From Nashville Scene:

Quote:
Down With Dildos!
Two state legislators say no to sex toys

by John Spragens

Thank God the state legislature is back in session. When they’re gone, political columnists are forced to take up serious topics like the deputy governor lobbying subordinates on local political issues, U.S. national vulnerability to cyber-attack and the police chief threatening to storm out of a neighborhood meeting. But now that America’s dumbest criminals have reconvened their lawmaking body, it’s easy street for journalistic bottom-feeders to meet deadlines.

To wit: Senate Bill 3794 (House Bill 3798), legislation that would make it illegal to sell, advertise, publish or exhibit to another person “any three-dimensional device designed or marketed as useful primarily for the stimulation of human genital organs….” For that matter, if you offer to show someone your dildo collection—or possess a vibrator with the intent to show it to someone—you’d be violating this proposed state law. And don’t even think about wholesaling those three-dimensional sex toys.

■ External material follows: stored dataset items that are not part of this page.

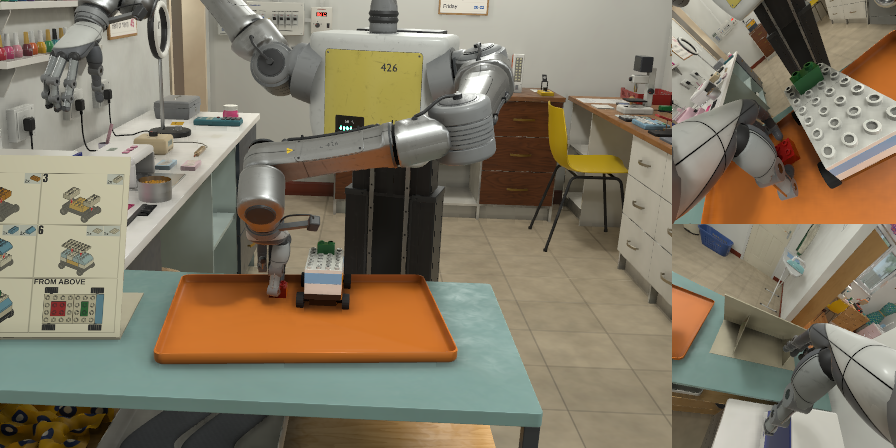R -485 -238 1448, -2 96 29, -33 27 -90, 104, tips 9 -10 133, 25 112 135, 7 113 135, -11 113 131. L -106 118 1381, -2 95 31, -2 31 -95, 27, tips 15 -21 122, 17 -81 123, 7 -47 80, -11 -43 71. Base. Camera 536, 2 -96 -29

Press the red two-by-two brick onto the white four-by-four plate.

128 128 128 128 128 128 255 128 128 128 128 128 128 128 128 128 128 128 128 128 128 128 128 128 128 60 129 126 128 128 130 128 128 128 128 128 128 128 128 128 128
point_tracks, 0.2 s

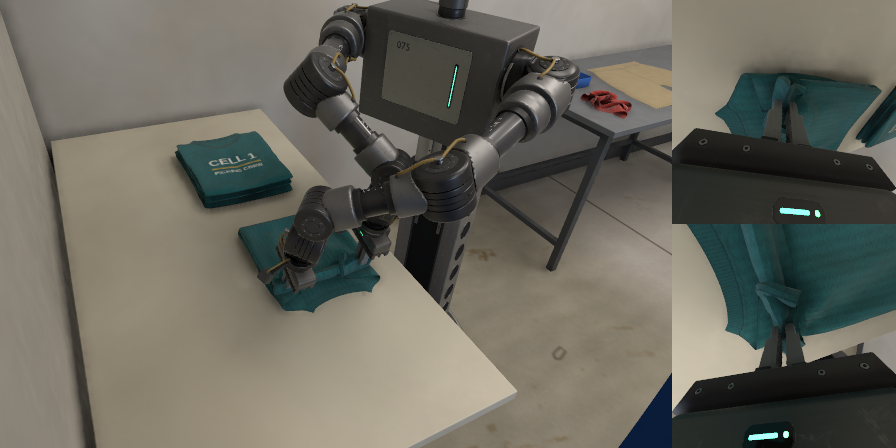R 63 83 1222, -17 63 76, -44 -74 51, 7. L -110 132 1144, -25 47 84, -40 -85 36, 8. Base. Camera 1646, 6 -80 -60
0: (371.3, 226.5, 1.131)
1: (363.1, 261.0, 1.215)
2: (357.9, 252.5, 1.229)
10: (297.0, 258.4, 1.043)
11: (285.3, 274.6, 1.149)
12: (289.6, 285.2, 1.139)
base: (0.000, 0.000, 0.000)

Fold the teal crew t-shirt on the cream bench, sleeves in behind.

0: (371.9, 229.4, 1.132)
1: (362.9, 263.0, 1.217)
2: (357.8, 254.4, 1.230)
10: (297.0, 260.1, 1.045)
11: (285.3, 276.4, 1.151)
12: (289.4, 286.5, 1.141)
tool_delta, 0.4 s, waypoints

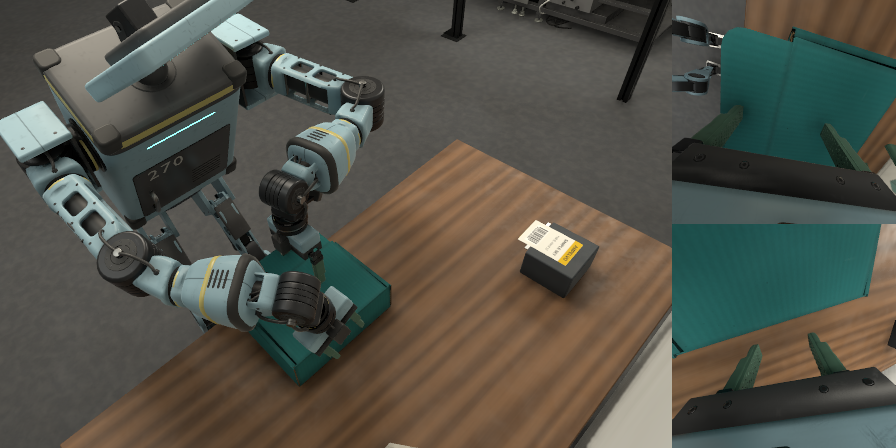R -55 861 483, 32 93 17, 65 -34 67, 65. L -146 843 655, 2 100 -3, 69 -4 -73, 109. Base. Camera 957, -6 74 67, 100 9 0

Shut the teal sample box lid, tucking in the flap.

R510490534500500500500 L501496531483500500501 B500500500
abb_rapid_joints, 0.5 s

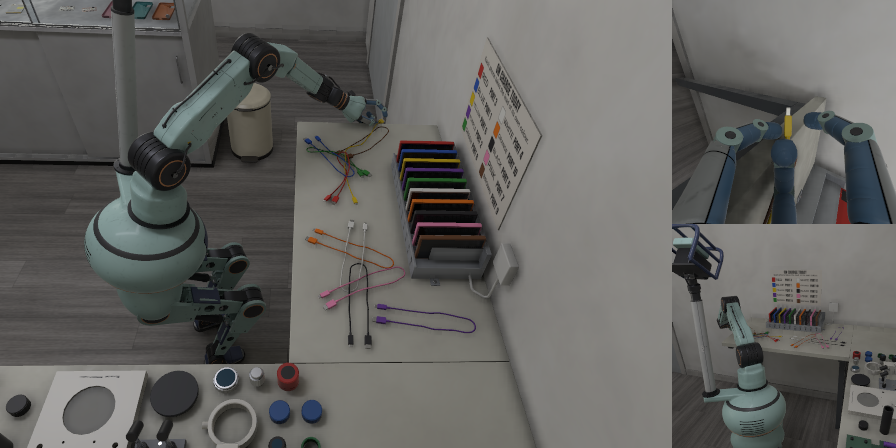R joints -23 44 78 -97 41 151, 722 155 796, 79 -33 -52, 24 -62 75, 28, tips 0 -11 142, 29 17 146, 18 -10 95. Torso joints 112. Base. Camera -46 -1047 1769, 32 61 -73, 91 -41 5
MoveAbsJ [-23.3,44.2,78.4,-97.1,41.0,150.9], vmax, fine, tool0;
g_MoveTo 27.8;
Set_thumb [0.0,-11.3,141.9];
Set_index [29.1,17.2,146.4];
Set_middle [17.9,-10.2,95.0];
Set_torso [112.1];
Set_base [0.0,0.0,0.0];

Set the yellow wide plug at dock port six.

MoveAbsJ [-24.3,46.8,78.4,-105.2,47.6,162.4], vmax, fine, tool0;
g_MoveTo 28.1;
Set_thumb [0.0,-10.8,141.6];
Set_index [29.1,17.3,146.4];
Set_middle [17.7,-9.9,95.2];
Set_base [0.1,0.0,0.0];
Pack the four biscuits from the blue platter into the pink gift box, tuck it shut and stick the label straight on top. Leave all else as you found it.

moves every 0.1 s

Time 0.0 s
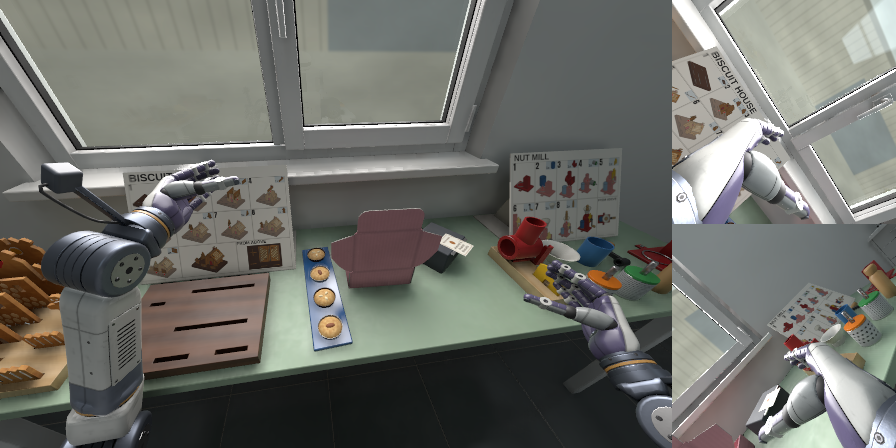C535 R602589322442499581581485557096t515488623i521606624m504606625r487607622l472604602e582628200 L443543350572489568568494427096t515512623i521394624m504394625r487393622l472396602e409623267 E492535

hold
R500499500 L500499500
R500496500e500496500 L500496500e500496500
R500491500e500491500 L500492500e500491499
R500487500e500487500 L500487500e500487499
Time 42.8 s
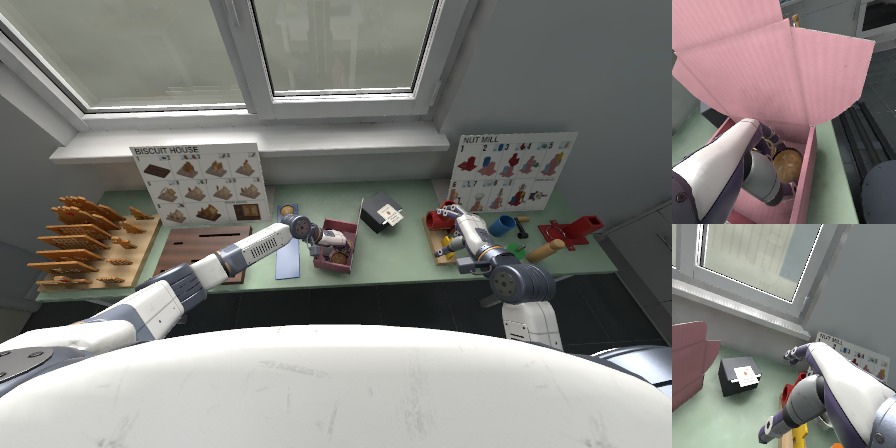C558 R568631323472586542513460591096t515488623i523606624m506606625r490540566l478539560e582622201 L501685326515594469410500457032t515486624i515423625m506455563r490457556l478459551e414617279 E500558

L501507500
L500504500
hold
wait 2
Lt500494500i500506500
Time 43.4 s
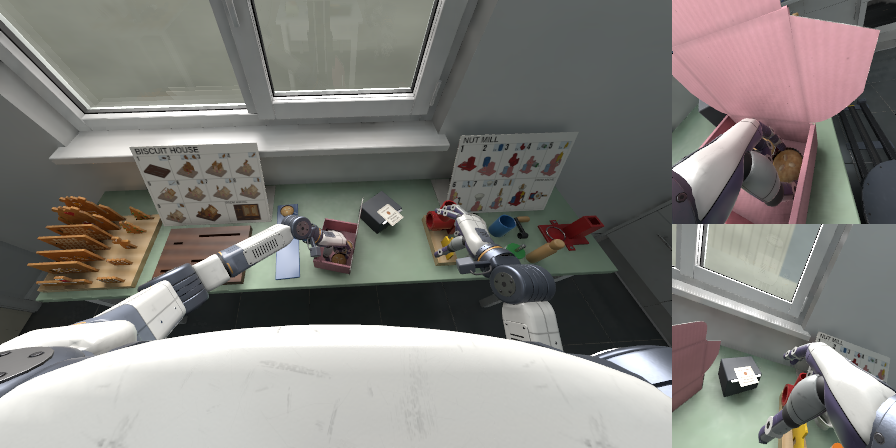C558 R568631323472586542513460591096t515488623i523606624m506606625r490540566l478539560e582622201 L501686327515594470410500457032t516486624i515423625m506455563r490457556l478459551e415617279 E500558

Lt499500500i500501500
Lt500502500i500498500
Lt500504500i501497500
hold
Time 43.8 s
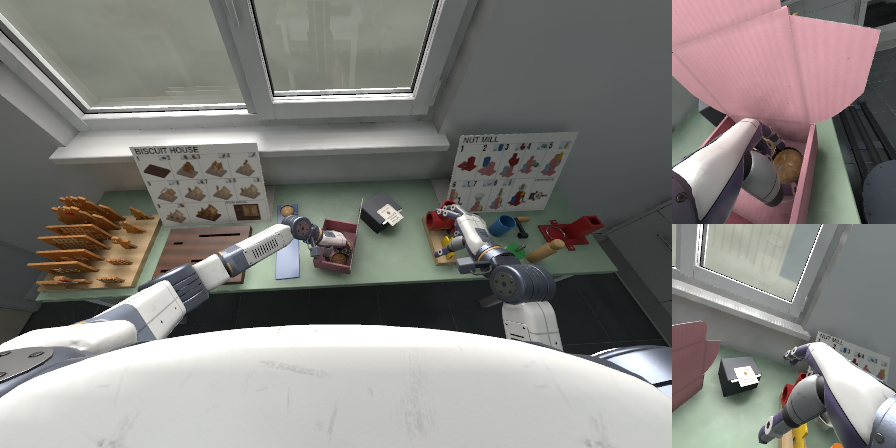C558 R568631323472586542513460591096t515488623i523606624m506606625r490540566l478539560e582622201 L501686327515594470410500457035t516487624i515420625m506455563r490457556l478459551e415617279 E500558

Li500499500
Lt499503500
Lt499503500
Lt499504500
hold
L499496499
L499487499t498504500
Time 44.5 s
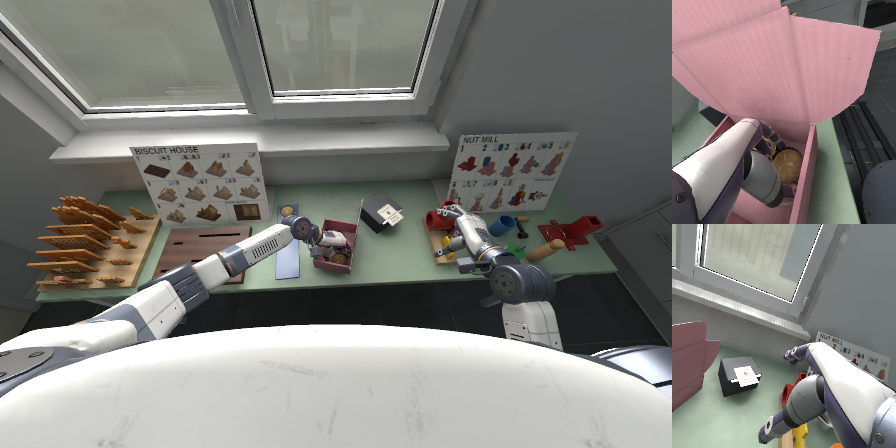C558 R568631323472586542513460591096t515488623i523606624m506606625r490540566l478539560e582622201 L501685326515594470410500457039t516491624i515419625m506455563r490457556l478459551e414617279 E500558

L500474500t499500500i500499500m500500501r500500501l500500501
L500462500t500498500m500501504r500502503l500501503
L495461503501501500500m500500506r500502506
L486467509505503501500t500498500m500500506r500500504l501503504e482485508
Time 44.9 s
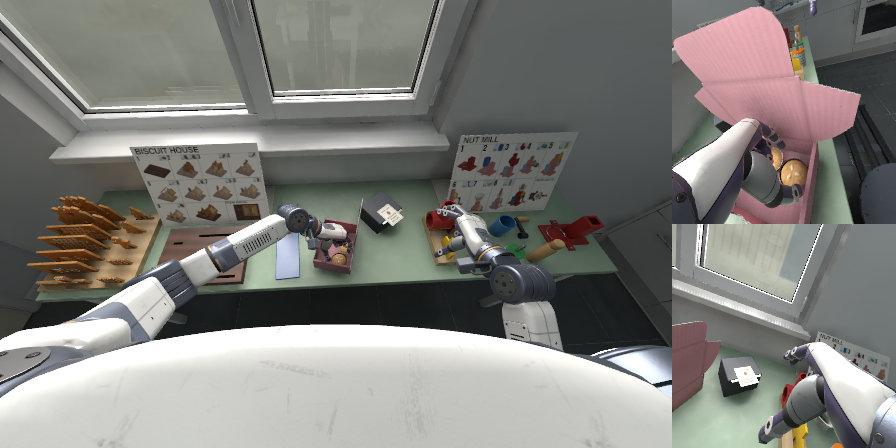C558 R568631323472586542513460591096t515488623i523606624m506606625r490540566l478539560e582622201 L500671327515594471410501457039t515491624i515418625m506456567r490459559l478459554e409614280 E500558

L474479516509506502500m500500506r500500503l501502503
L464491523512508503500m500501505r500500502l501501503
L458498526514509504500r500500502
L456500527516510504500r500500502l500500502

Of course, as with all good public policy, state Sen. Charlotte Burks and Rep. Eric Swafford have included a few exemptions for responsible dildo-users. College students and faculty are allowed to enter the sex-toy trade—as long as they are “teaching or pursuing a course of study related to such device,” like Auto-Erotic Stimulation 101. Your doctor or psychologist will similarly be authorized to prescribe the regular use of a sex toy “in the course of medical or psychological treatment or care.” And finally, employees of historical societies, museums, public libraries and—wait for it—school libraries are allowed to traffic in devices named Thruster, The Emperor and The Horny Hare, provided they’re doing their official duties. That means the Carnton Plantation would remain free to put up that “Dildos of the Antebellum” exhibit Robert Hicks has been pitching.

What do Burks and Swafford have against genital stimulation? Your guess is as good as ours. At press time, staff members hadn’t returned messages left Tuesday morning, probably because it’s hard to defend such stupid ideas. Attorneys for the state of Georgia couldn’t defend them either: two weeks ago, a federal appeals court overturned portions of a similar Georgia law on the grounds that advertising bans violate free speech rights.

Nonetheless, this Tennessee legislative tag-team went ahead and introduced their bill last Thursday, and on Monday, it passed a perfunctory first reading. In other Monday developments, Tennesseans died from a lack of health care, remained poorly educated and were among the most obese state populations in the nation.